Two validated TensorRT-LLM targets cover the two traffic shapes this model is most deployed for: aggregated expert-parallel (EP4, attention-DP) serving for short-prompt, high-concurrency traffic, and a prefill/decode split for long-context generation. They are deployment targets for different workloads, not an agg-vs-disagg comparison. Pick your target; every command on this page updates to match.

<p>
  Choose your deployment target
</p>

Target

Aggregated Recommended

<input type="radio" id="recipe-variant-disagg" name="recipe-variant" value="disagg" />

Disaggregated P/D

<b>Checkpoint</b> openai/gpt-oss-120b

<b>GPUs</b> 4x GB200 (ARM64), TP4, EP4 + attention-DP

<b>Workload</b> Short prompts, long outputs, high concurrency (128 ISL / 1000 OSL)

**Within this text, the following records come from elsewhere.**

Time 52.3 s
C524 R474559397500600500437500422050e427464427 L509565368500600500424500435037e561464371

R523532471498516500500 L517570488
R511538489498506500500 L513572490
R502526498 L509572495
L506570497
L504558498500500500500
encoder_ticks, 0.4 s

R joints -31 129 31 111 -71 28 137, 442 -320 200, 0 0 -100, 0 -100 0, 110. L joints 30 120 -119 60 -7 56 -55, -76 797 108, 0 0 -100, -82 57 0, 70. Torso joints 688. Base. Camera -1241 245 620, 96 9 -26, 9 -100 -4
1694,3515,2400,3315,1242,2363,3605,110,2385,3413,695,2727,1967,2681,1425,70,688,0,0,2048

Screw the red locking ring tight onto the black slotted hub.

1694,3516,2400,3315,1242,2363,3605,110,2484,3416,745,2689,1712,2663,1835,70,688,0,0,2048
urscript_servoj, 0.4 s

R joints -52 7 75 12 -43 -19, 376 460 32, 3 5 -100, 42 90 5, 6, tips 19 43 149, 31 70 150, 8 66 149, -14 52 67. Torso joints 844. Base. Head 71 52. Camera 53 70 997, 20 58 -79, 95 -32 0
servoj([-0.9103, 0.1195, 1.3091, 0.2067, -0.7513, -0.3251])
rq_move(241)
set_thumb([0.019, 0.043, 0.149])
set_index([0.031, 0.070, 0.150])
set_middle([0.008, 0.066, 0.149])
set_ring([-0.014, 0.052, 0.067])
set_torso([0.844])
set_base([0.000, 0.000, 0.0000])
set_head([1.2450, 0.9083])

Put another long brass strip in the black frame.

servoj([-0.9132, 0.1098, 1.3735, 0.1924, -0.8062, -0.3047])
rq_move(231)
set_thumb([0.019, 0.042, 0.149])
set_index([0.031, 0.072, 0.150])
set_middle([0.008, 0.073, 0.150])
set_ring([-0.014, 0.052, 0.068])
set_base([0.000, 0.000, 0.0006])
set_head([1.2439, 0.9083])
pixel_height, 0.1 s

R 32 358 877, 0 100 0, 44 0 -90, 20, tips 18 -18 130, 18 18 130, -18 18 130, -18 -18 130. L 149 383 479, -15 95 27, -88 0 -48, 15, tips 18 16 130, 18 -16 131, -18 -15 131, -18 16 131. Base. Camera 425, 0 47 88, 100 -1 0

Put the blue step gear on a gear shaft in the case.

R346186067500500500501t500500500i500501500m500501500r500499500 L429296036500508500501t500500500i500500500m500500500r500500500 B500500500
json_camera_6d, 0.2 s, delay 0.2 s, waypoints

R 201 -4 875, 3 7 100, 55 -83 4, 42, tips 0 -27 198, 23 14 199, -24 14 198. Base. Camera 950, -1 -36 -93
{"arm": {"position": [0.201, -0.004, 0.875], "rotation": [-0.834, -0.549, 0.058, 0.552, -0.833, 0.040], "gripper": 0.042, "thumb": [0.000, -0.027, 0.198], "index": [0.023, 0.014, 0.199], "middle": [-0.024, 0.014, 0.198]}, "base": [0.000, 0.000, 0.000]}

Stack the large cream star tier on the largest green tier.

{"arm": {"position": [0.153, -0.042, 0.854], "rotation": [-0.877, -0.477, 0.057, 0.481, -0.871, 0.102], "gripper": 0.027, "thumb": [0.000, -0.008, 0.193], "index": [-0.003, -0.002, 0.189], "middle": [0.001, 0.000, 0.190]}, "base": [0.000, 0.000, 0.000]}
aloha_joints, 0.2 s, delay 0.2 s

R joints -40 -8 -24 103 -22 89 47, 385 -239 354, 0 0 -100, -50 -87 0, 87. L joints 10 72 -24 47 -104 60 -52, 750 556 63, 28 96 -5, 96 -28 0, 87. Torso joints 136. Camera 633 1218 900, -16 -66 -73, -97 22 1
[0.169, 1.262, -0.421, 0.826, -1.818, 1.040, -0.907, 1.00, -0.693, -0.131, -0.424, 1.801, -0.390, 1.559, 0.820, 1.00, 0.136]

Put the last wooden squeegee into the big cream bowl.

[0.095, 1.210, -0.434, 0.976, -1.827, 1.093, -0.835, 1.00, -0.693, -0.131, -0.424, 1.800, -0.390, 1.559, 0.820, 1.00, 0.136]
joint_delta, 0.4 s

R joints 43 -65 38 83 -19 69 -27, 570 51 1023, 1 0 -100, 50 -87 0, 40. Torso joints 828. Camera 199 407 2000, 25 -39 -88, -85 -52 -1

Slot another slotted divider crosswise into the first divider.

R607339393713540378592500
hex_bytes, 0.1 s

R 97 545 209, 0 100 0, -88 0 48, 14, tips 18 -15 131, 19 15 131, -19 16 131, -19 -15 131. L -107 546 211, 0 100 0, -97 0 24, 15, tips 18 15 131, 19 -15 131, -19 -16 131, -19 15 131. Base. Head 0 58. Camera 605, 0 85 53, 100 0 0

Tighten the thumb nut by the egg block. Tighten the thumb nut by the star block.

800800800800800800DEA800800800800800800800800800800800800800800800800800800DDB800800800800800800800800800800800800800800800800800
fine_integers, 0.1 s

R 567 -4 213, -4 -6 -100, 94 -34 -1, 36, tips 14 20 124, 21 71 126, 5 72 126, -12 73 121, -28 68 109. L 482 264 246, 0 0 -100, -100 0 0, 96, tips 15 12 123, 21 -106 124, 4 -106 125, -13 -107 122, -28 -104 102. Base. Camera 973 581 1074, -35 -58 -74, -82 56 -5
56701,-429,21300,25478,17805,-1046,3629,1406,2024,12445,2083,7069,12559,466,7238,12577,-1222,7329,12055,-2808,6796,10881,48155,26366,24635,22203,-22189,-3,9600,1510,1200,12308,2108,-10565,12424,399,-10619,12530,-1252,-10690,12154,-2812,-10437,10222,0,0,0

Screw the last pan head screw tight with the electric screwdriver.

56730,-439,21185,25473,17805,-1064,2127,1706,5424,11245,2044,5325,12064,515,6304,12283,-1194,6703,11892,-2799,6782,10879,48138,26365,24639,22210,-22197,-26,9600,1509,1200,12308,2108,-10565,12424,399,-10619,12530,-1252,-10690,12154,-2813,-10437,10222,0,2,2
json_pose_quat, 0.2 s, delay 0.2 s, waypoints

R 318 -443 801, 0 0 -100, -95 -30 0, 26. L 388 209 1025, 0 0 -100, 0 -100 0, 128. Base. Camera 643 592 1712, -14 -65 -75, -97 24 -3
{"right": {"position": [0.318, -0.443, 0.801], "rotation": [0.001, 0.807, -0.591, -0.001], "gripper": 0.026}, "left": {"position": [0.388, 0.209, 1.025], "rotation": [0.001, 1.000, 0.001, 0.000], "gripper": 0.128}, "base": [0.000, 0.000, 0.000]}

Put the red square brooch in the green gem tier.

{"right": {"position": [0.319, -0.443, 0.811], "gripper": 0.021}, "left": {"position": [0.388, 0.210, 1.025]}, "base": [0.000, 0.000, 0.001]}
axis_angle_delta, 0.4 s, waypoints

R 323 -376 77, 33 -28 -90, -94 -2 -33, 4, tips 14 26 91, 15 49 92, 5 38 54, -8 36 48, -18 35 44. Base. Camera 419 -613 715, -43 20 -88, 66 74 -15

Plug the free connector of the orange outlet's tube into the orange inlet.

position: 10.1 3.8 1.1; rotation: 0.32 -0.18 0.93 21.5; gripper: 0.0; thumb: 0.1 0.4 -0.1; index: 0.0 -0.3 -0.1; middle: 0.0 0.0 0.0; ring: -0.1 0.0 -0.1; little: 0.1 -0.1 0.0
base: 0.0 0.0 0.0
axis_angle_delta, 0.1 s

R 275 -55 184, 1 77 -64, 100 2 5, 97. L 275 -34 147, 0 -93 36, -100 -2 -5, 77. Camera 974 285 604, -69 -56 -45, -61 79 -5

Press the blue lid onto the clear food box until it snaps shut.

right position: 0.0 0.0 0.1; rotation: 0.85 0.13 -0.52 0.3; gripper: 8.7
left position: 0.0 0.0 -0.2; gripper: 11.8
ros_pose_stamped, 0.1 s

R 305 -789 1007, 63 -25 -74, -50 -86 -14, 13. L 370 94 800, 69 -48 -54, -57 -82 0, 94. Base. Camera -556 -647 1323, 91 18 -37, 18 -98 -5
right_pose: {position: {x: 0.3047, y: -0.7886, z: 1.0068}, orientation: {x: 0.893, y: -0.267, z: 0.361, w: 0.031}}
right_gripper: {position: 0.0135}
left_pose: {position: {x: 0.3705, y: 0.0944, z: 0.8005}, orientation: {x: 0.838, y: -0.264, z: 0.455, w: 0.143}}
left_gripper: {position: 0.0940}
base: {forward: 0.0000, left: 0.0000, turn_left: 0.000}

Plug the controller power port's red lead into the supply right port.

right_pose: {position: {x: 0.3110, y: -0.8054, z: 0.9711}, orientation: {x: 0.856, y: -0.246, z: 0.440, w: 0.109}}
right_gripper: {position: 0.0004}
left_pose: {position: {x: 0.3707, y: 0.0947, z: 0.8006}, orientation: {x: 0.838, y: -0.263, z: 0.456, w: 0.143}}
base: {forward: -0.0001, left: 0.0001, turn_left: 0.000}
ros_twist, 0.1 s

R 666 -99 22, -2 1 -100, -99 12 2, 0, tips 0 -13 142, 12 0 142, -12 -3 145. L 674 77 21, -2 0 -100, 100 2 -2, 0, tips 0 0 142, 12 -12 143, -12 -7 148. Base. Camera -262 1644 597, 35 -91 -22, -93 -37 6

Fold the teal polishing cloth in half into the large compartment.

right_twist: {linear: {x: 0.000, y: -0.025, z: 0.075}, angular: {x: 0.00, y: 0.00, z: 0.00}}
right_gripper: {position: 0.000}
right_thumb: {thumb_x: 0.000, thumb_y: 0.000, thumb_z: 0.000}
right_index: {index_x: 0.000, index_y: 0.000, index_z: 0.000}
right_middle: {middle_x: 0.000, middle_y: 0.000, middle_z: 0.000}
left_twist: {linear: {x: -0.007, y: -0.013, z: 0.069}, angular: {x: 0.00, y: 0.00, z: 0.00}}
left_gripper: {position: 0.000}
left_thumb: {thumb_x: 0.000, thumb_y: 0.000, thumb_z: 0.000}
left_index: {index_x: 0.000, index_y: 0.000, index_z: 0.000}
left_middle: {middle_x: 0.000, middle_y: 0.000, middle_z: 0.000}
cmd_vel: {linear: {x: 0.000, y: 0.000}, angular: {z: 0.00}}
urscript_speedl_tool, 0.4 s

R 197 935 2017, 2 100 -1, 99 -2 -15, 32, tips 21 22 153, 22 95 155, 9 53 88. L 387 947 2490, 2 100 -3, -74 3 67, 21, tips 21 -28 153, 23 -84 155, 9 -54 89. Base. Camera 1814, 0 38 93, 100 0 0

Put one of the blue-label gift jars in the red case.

<b>Runtime</b> TensorRT-LLM (tensorrtllm-runtime:1.2.1)

<b>Checkpoint</b> openai/gpt-oss-120b

<b>GPUs</b> 5x GB200/B200 (TP1 prefill + TP4 decode)

<b>Workload</b> Long-context generation (8K ISL / 1K OSL)

<b>Quantization</b> W4A8\_MXFP4\_MXFP8

<b>Runtime</b> TensorRT-LLM (tensorrtllm-runtime:1.2.1)

## Prerequisites

* A Kubernetes cluster with the Dynamo platform installed and **4x GB200 available on ARM64 nodes** — the aggregated target will not run on x86 Hopper/Ampere hardware.
* A Hugging Face token with access to `openai/gpt-oss-120b`.

- A Kubernetes cluster with the Dynamo platform installed and **5x GB200 or B200** available (1 prefill + 4 decode GPUs).
- A Hugging Face token with access to `openai/gpt-oss-120b`.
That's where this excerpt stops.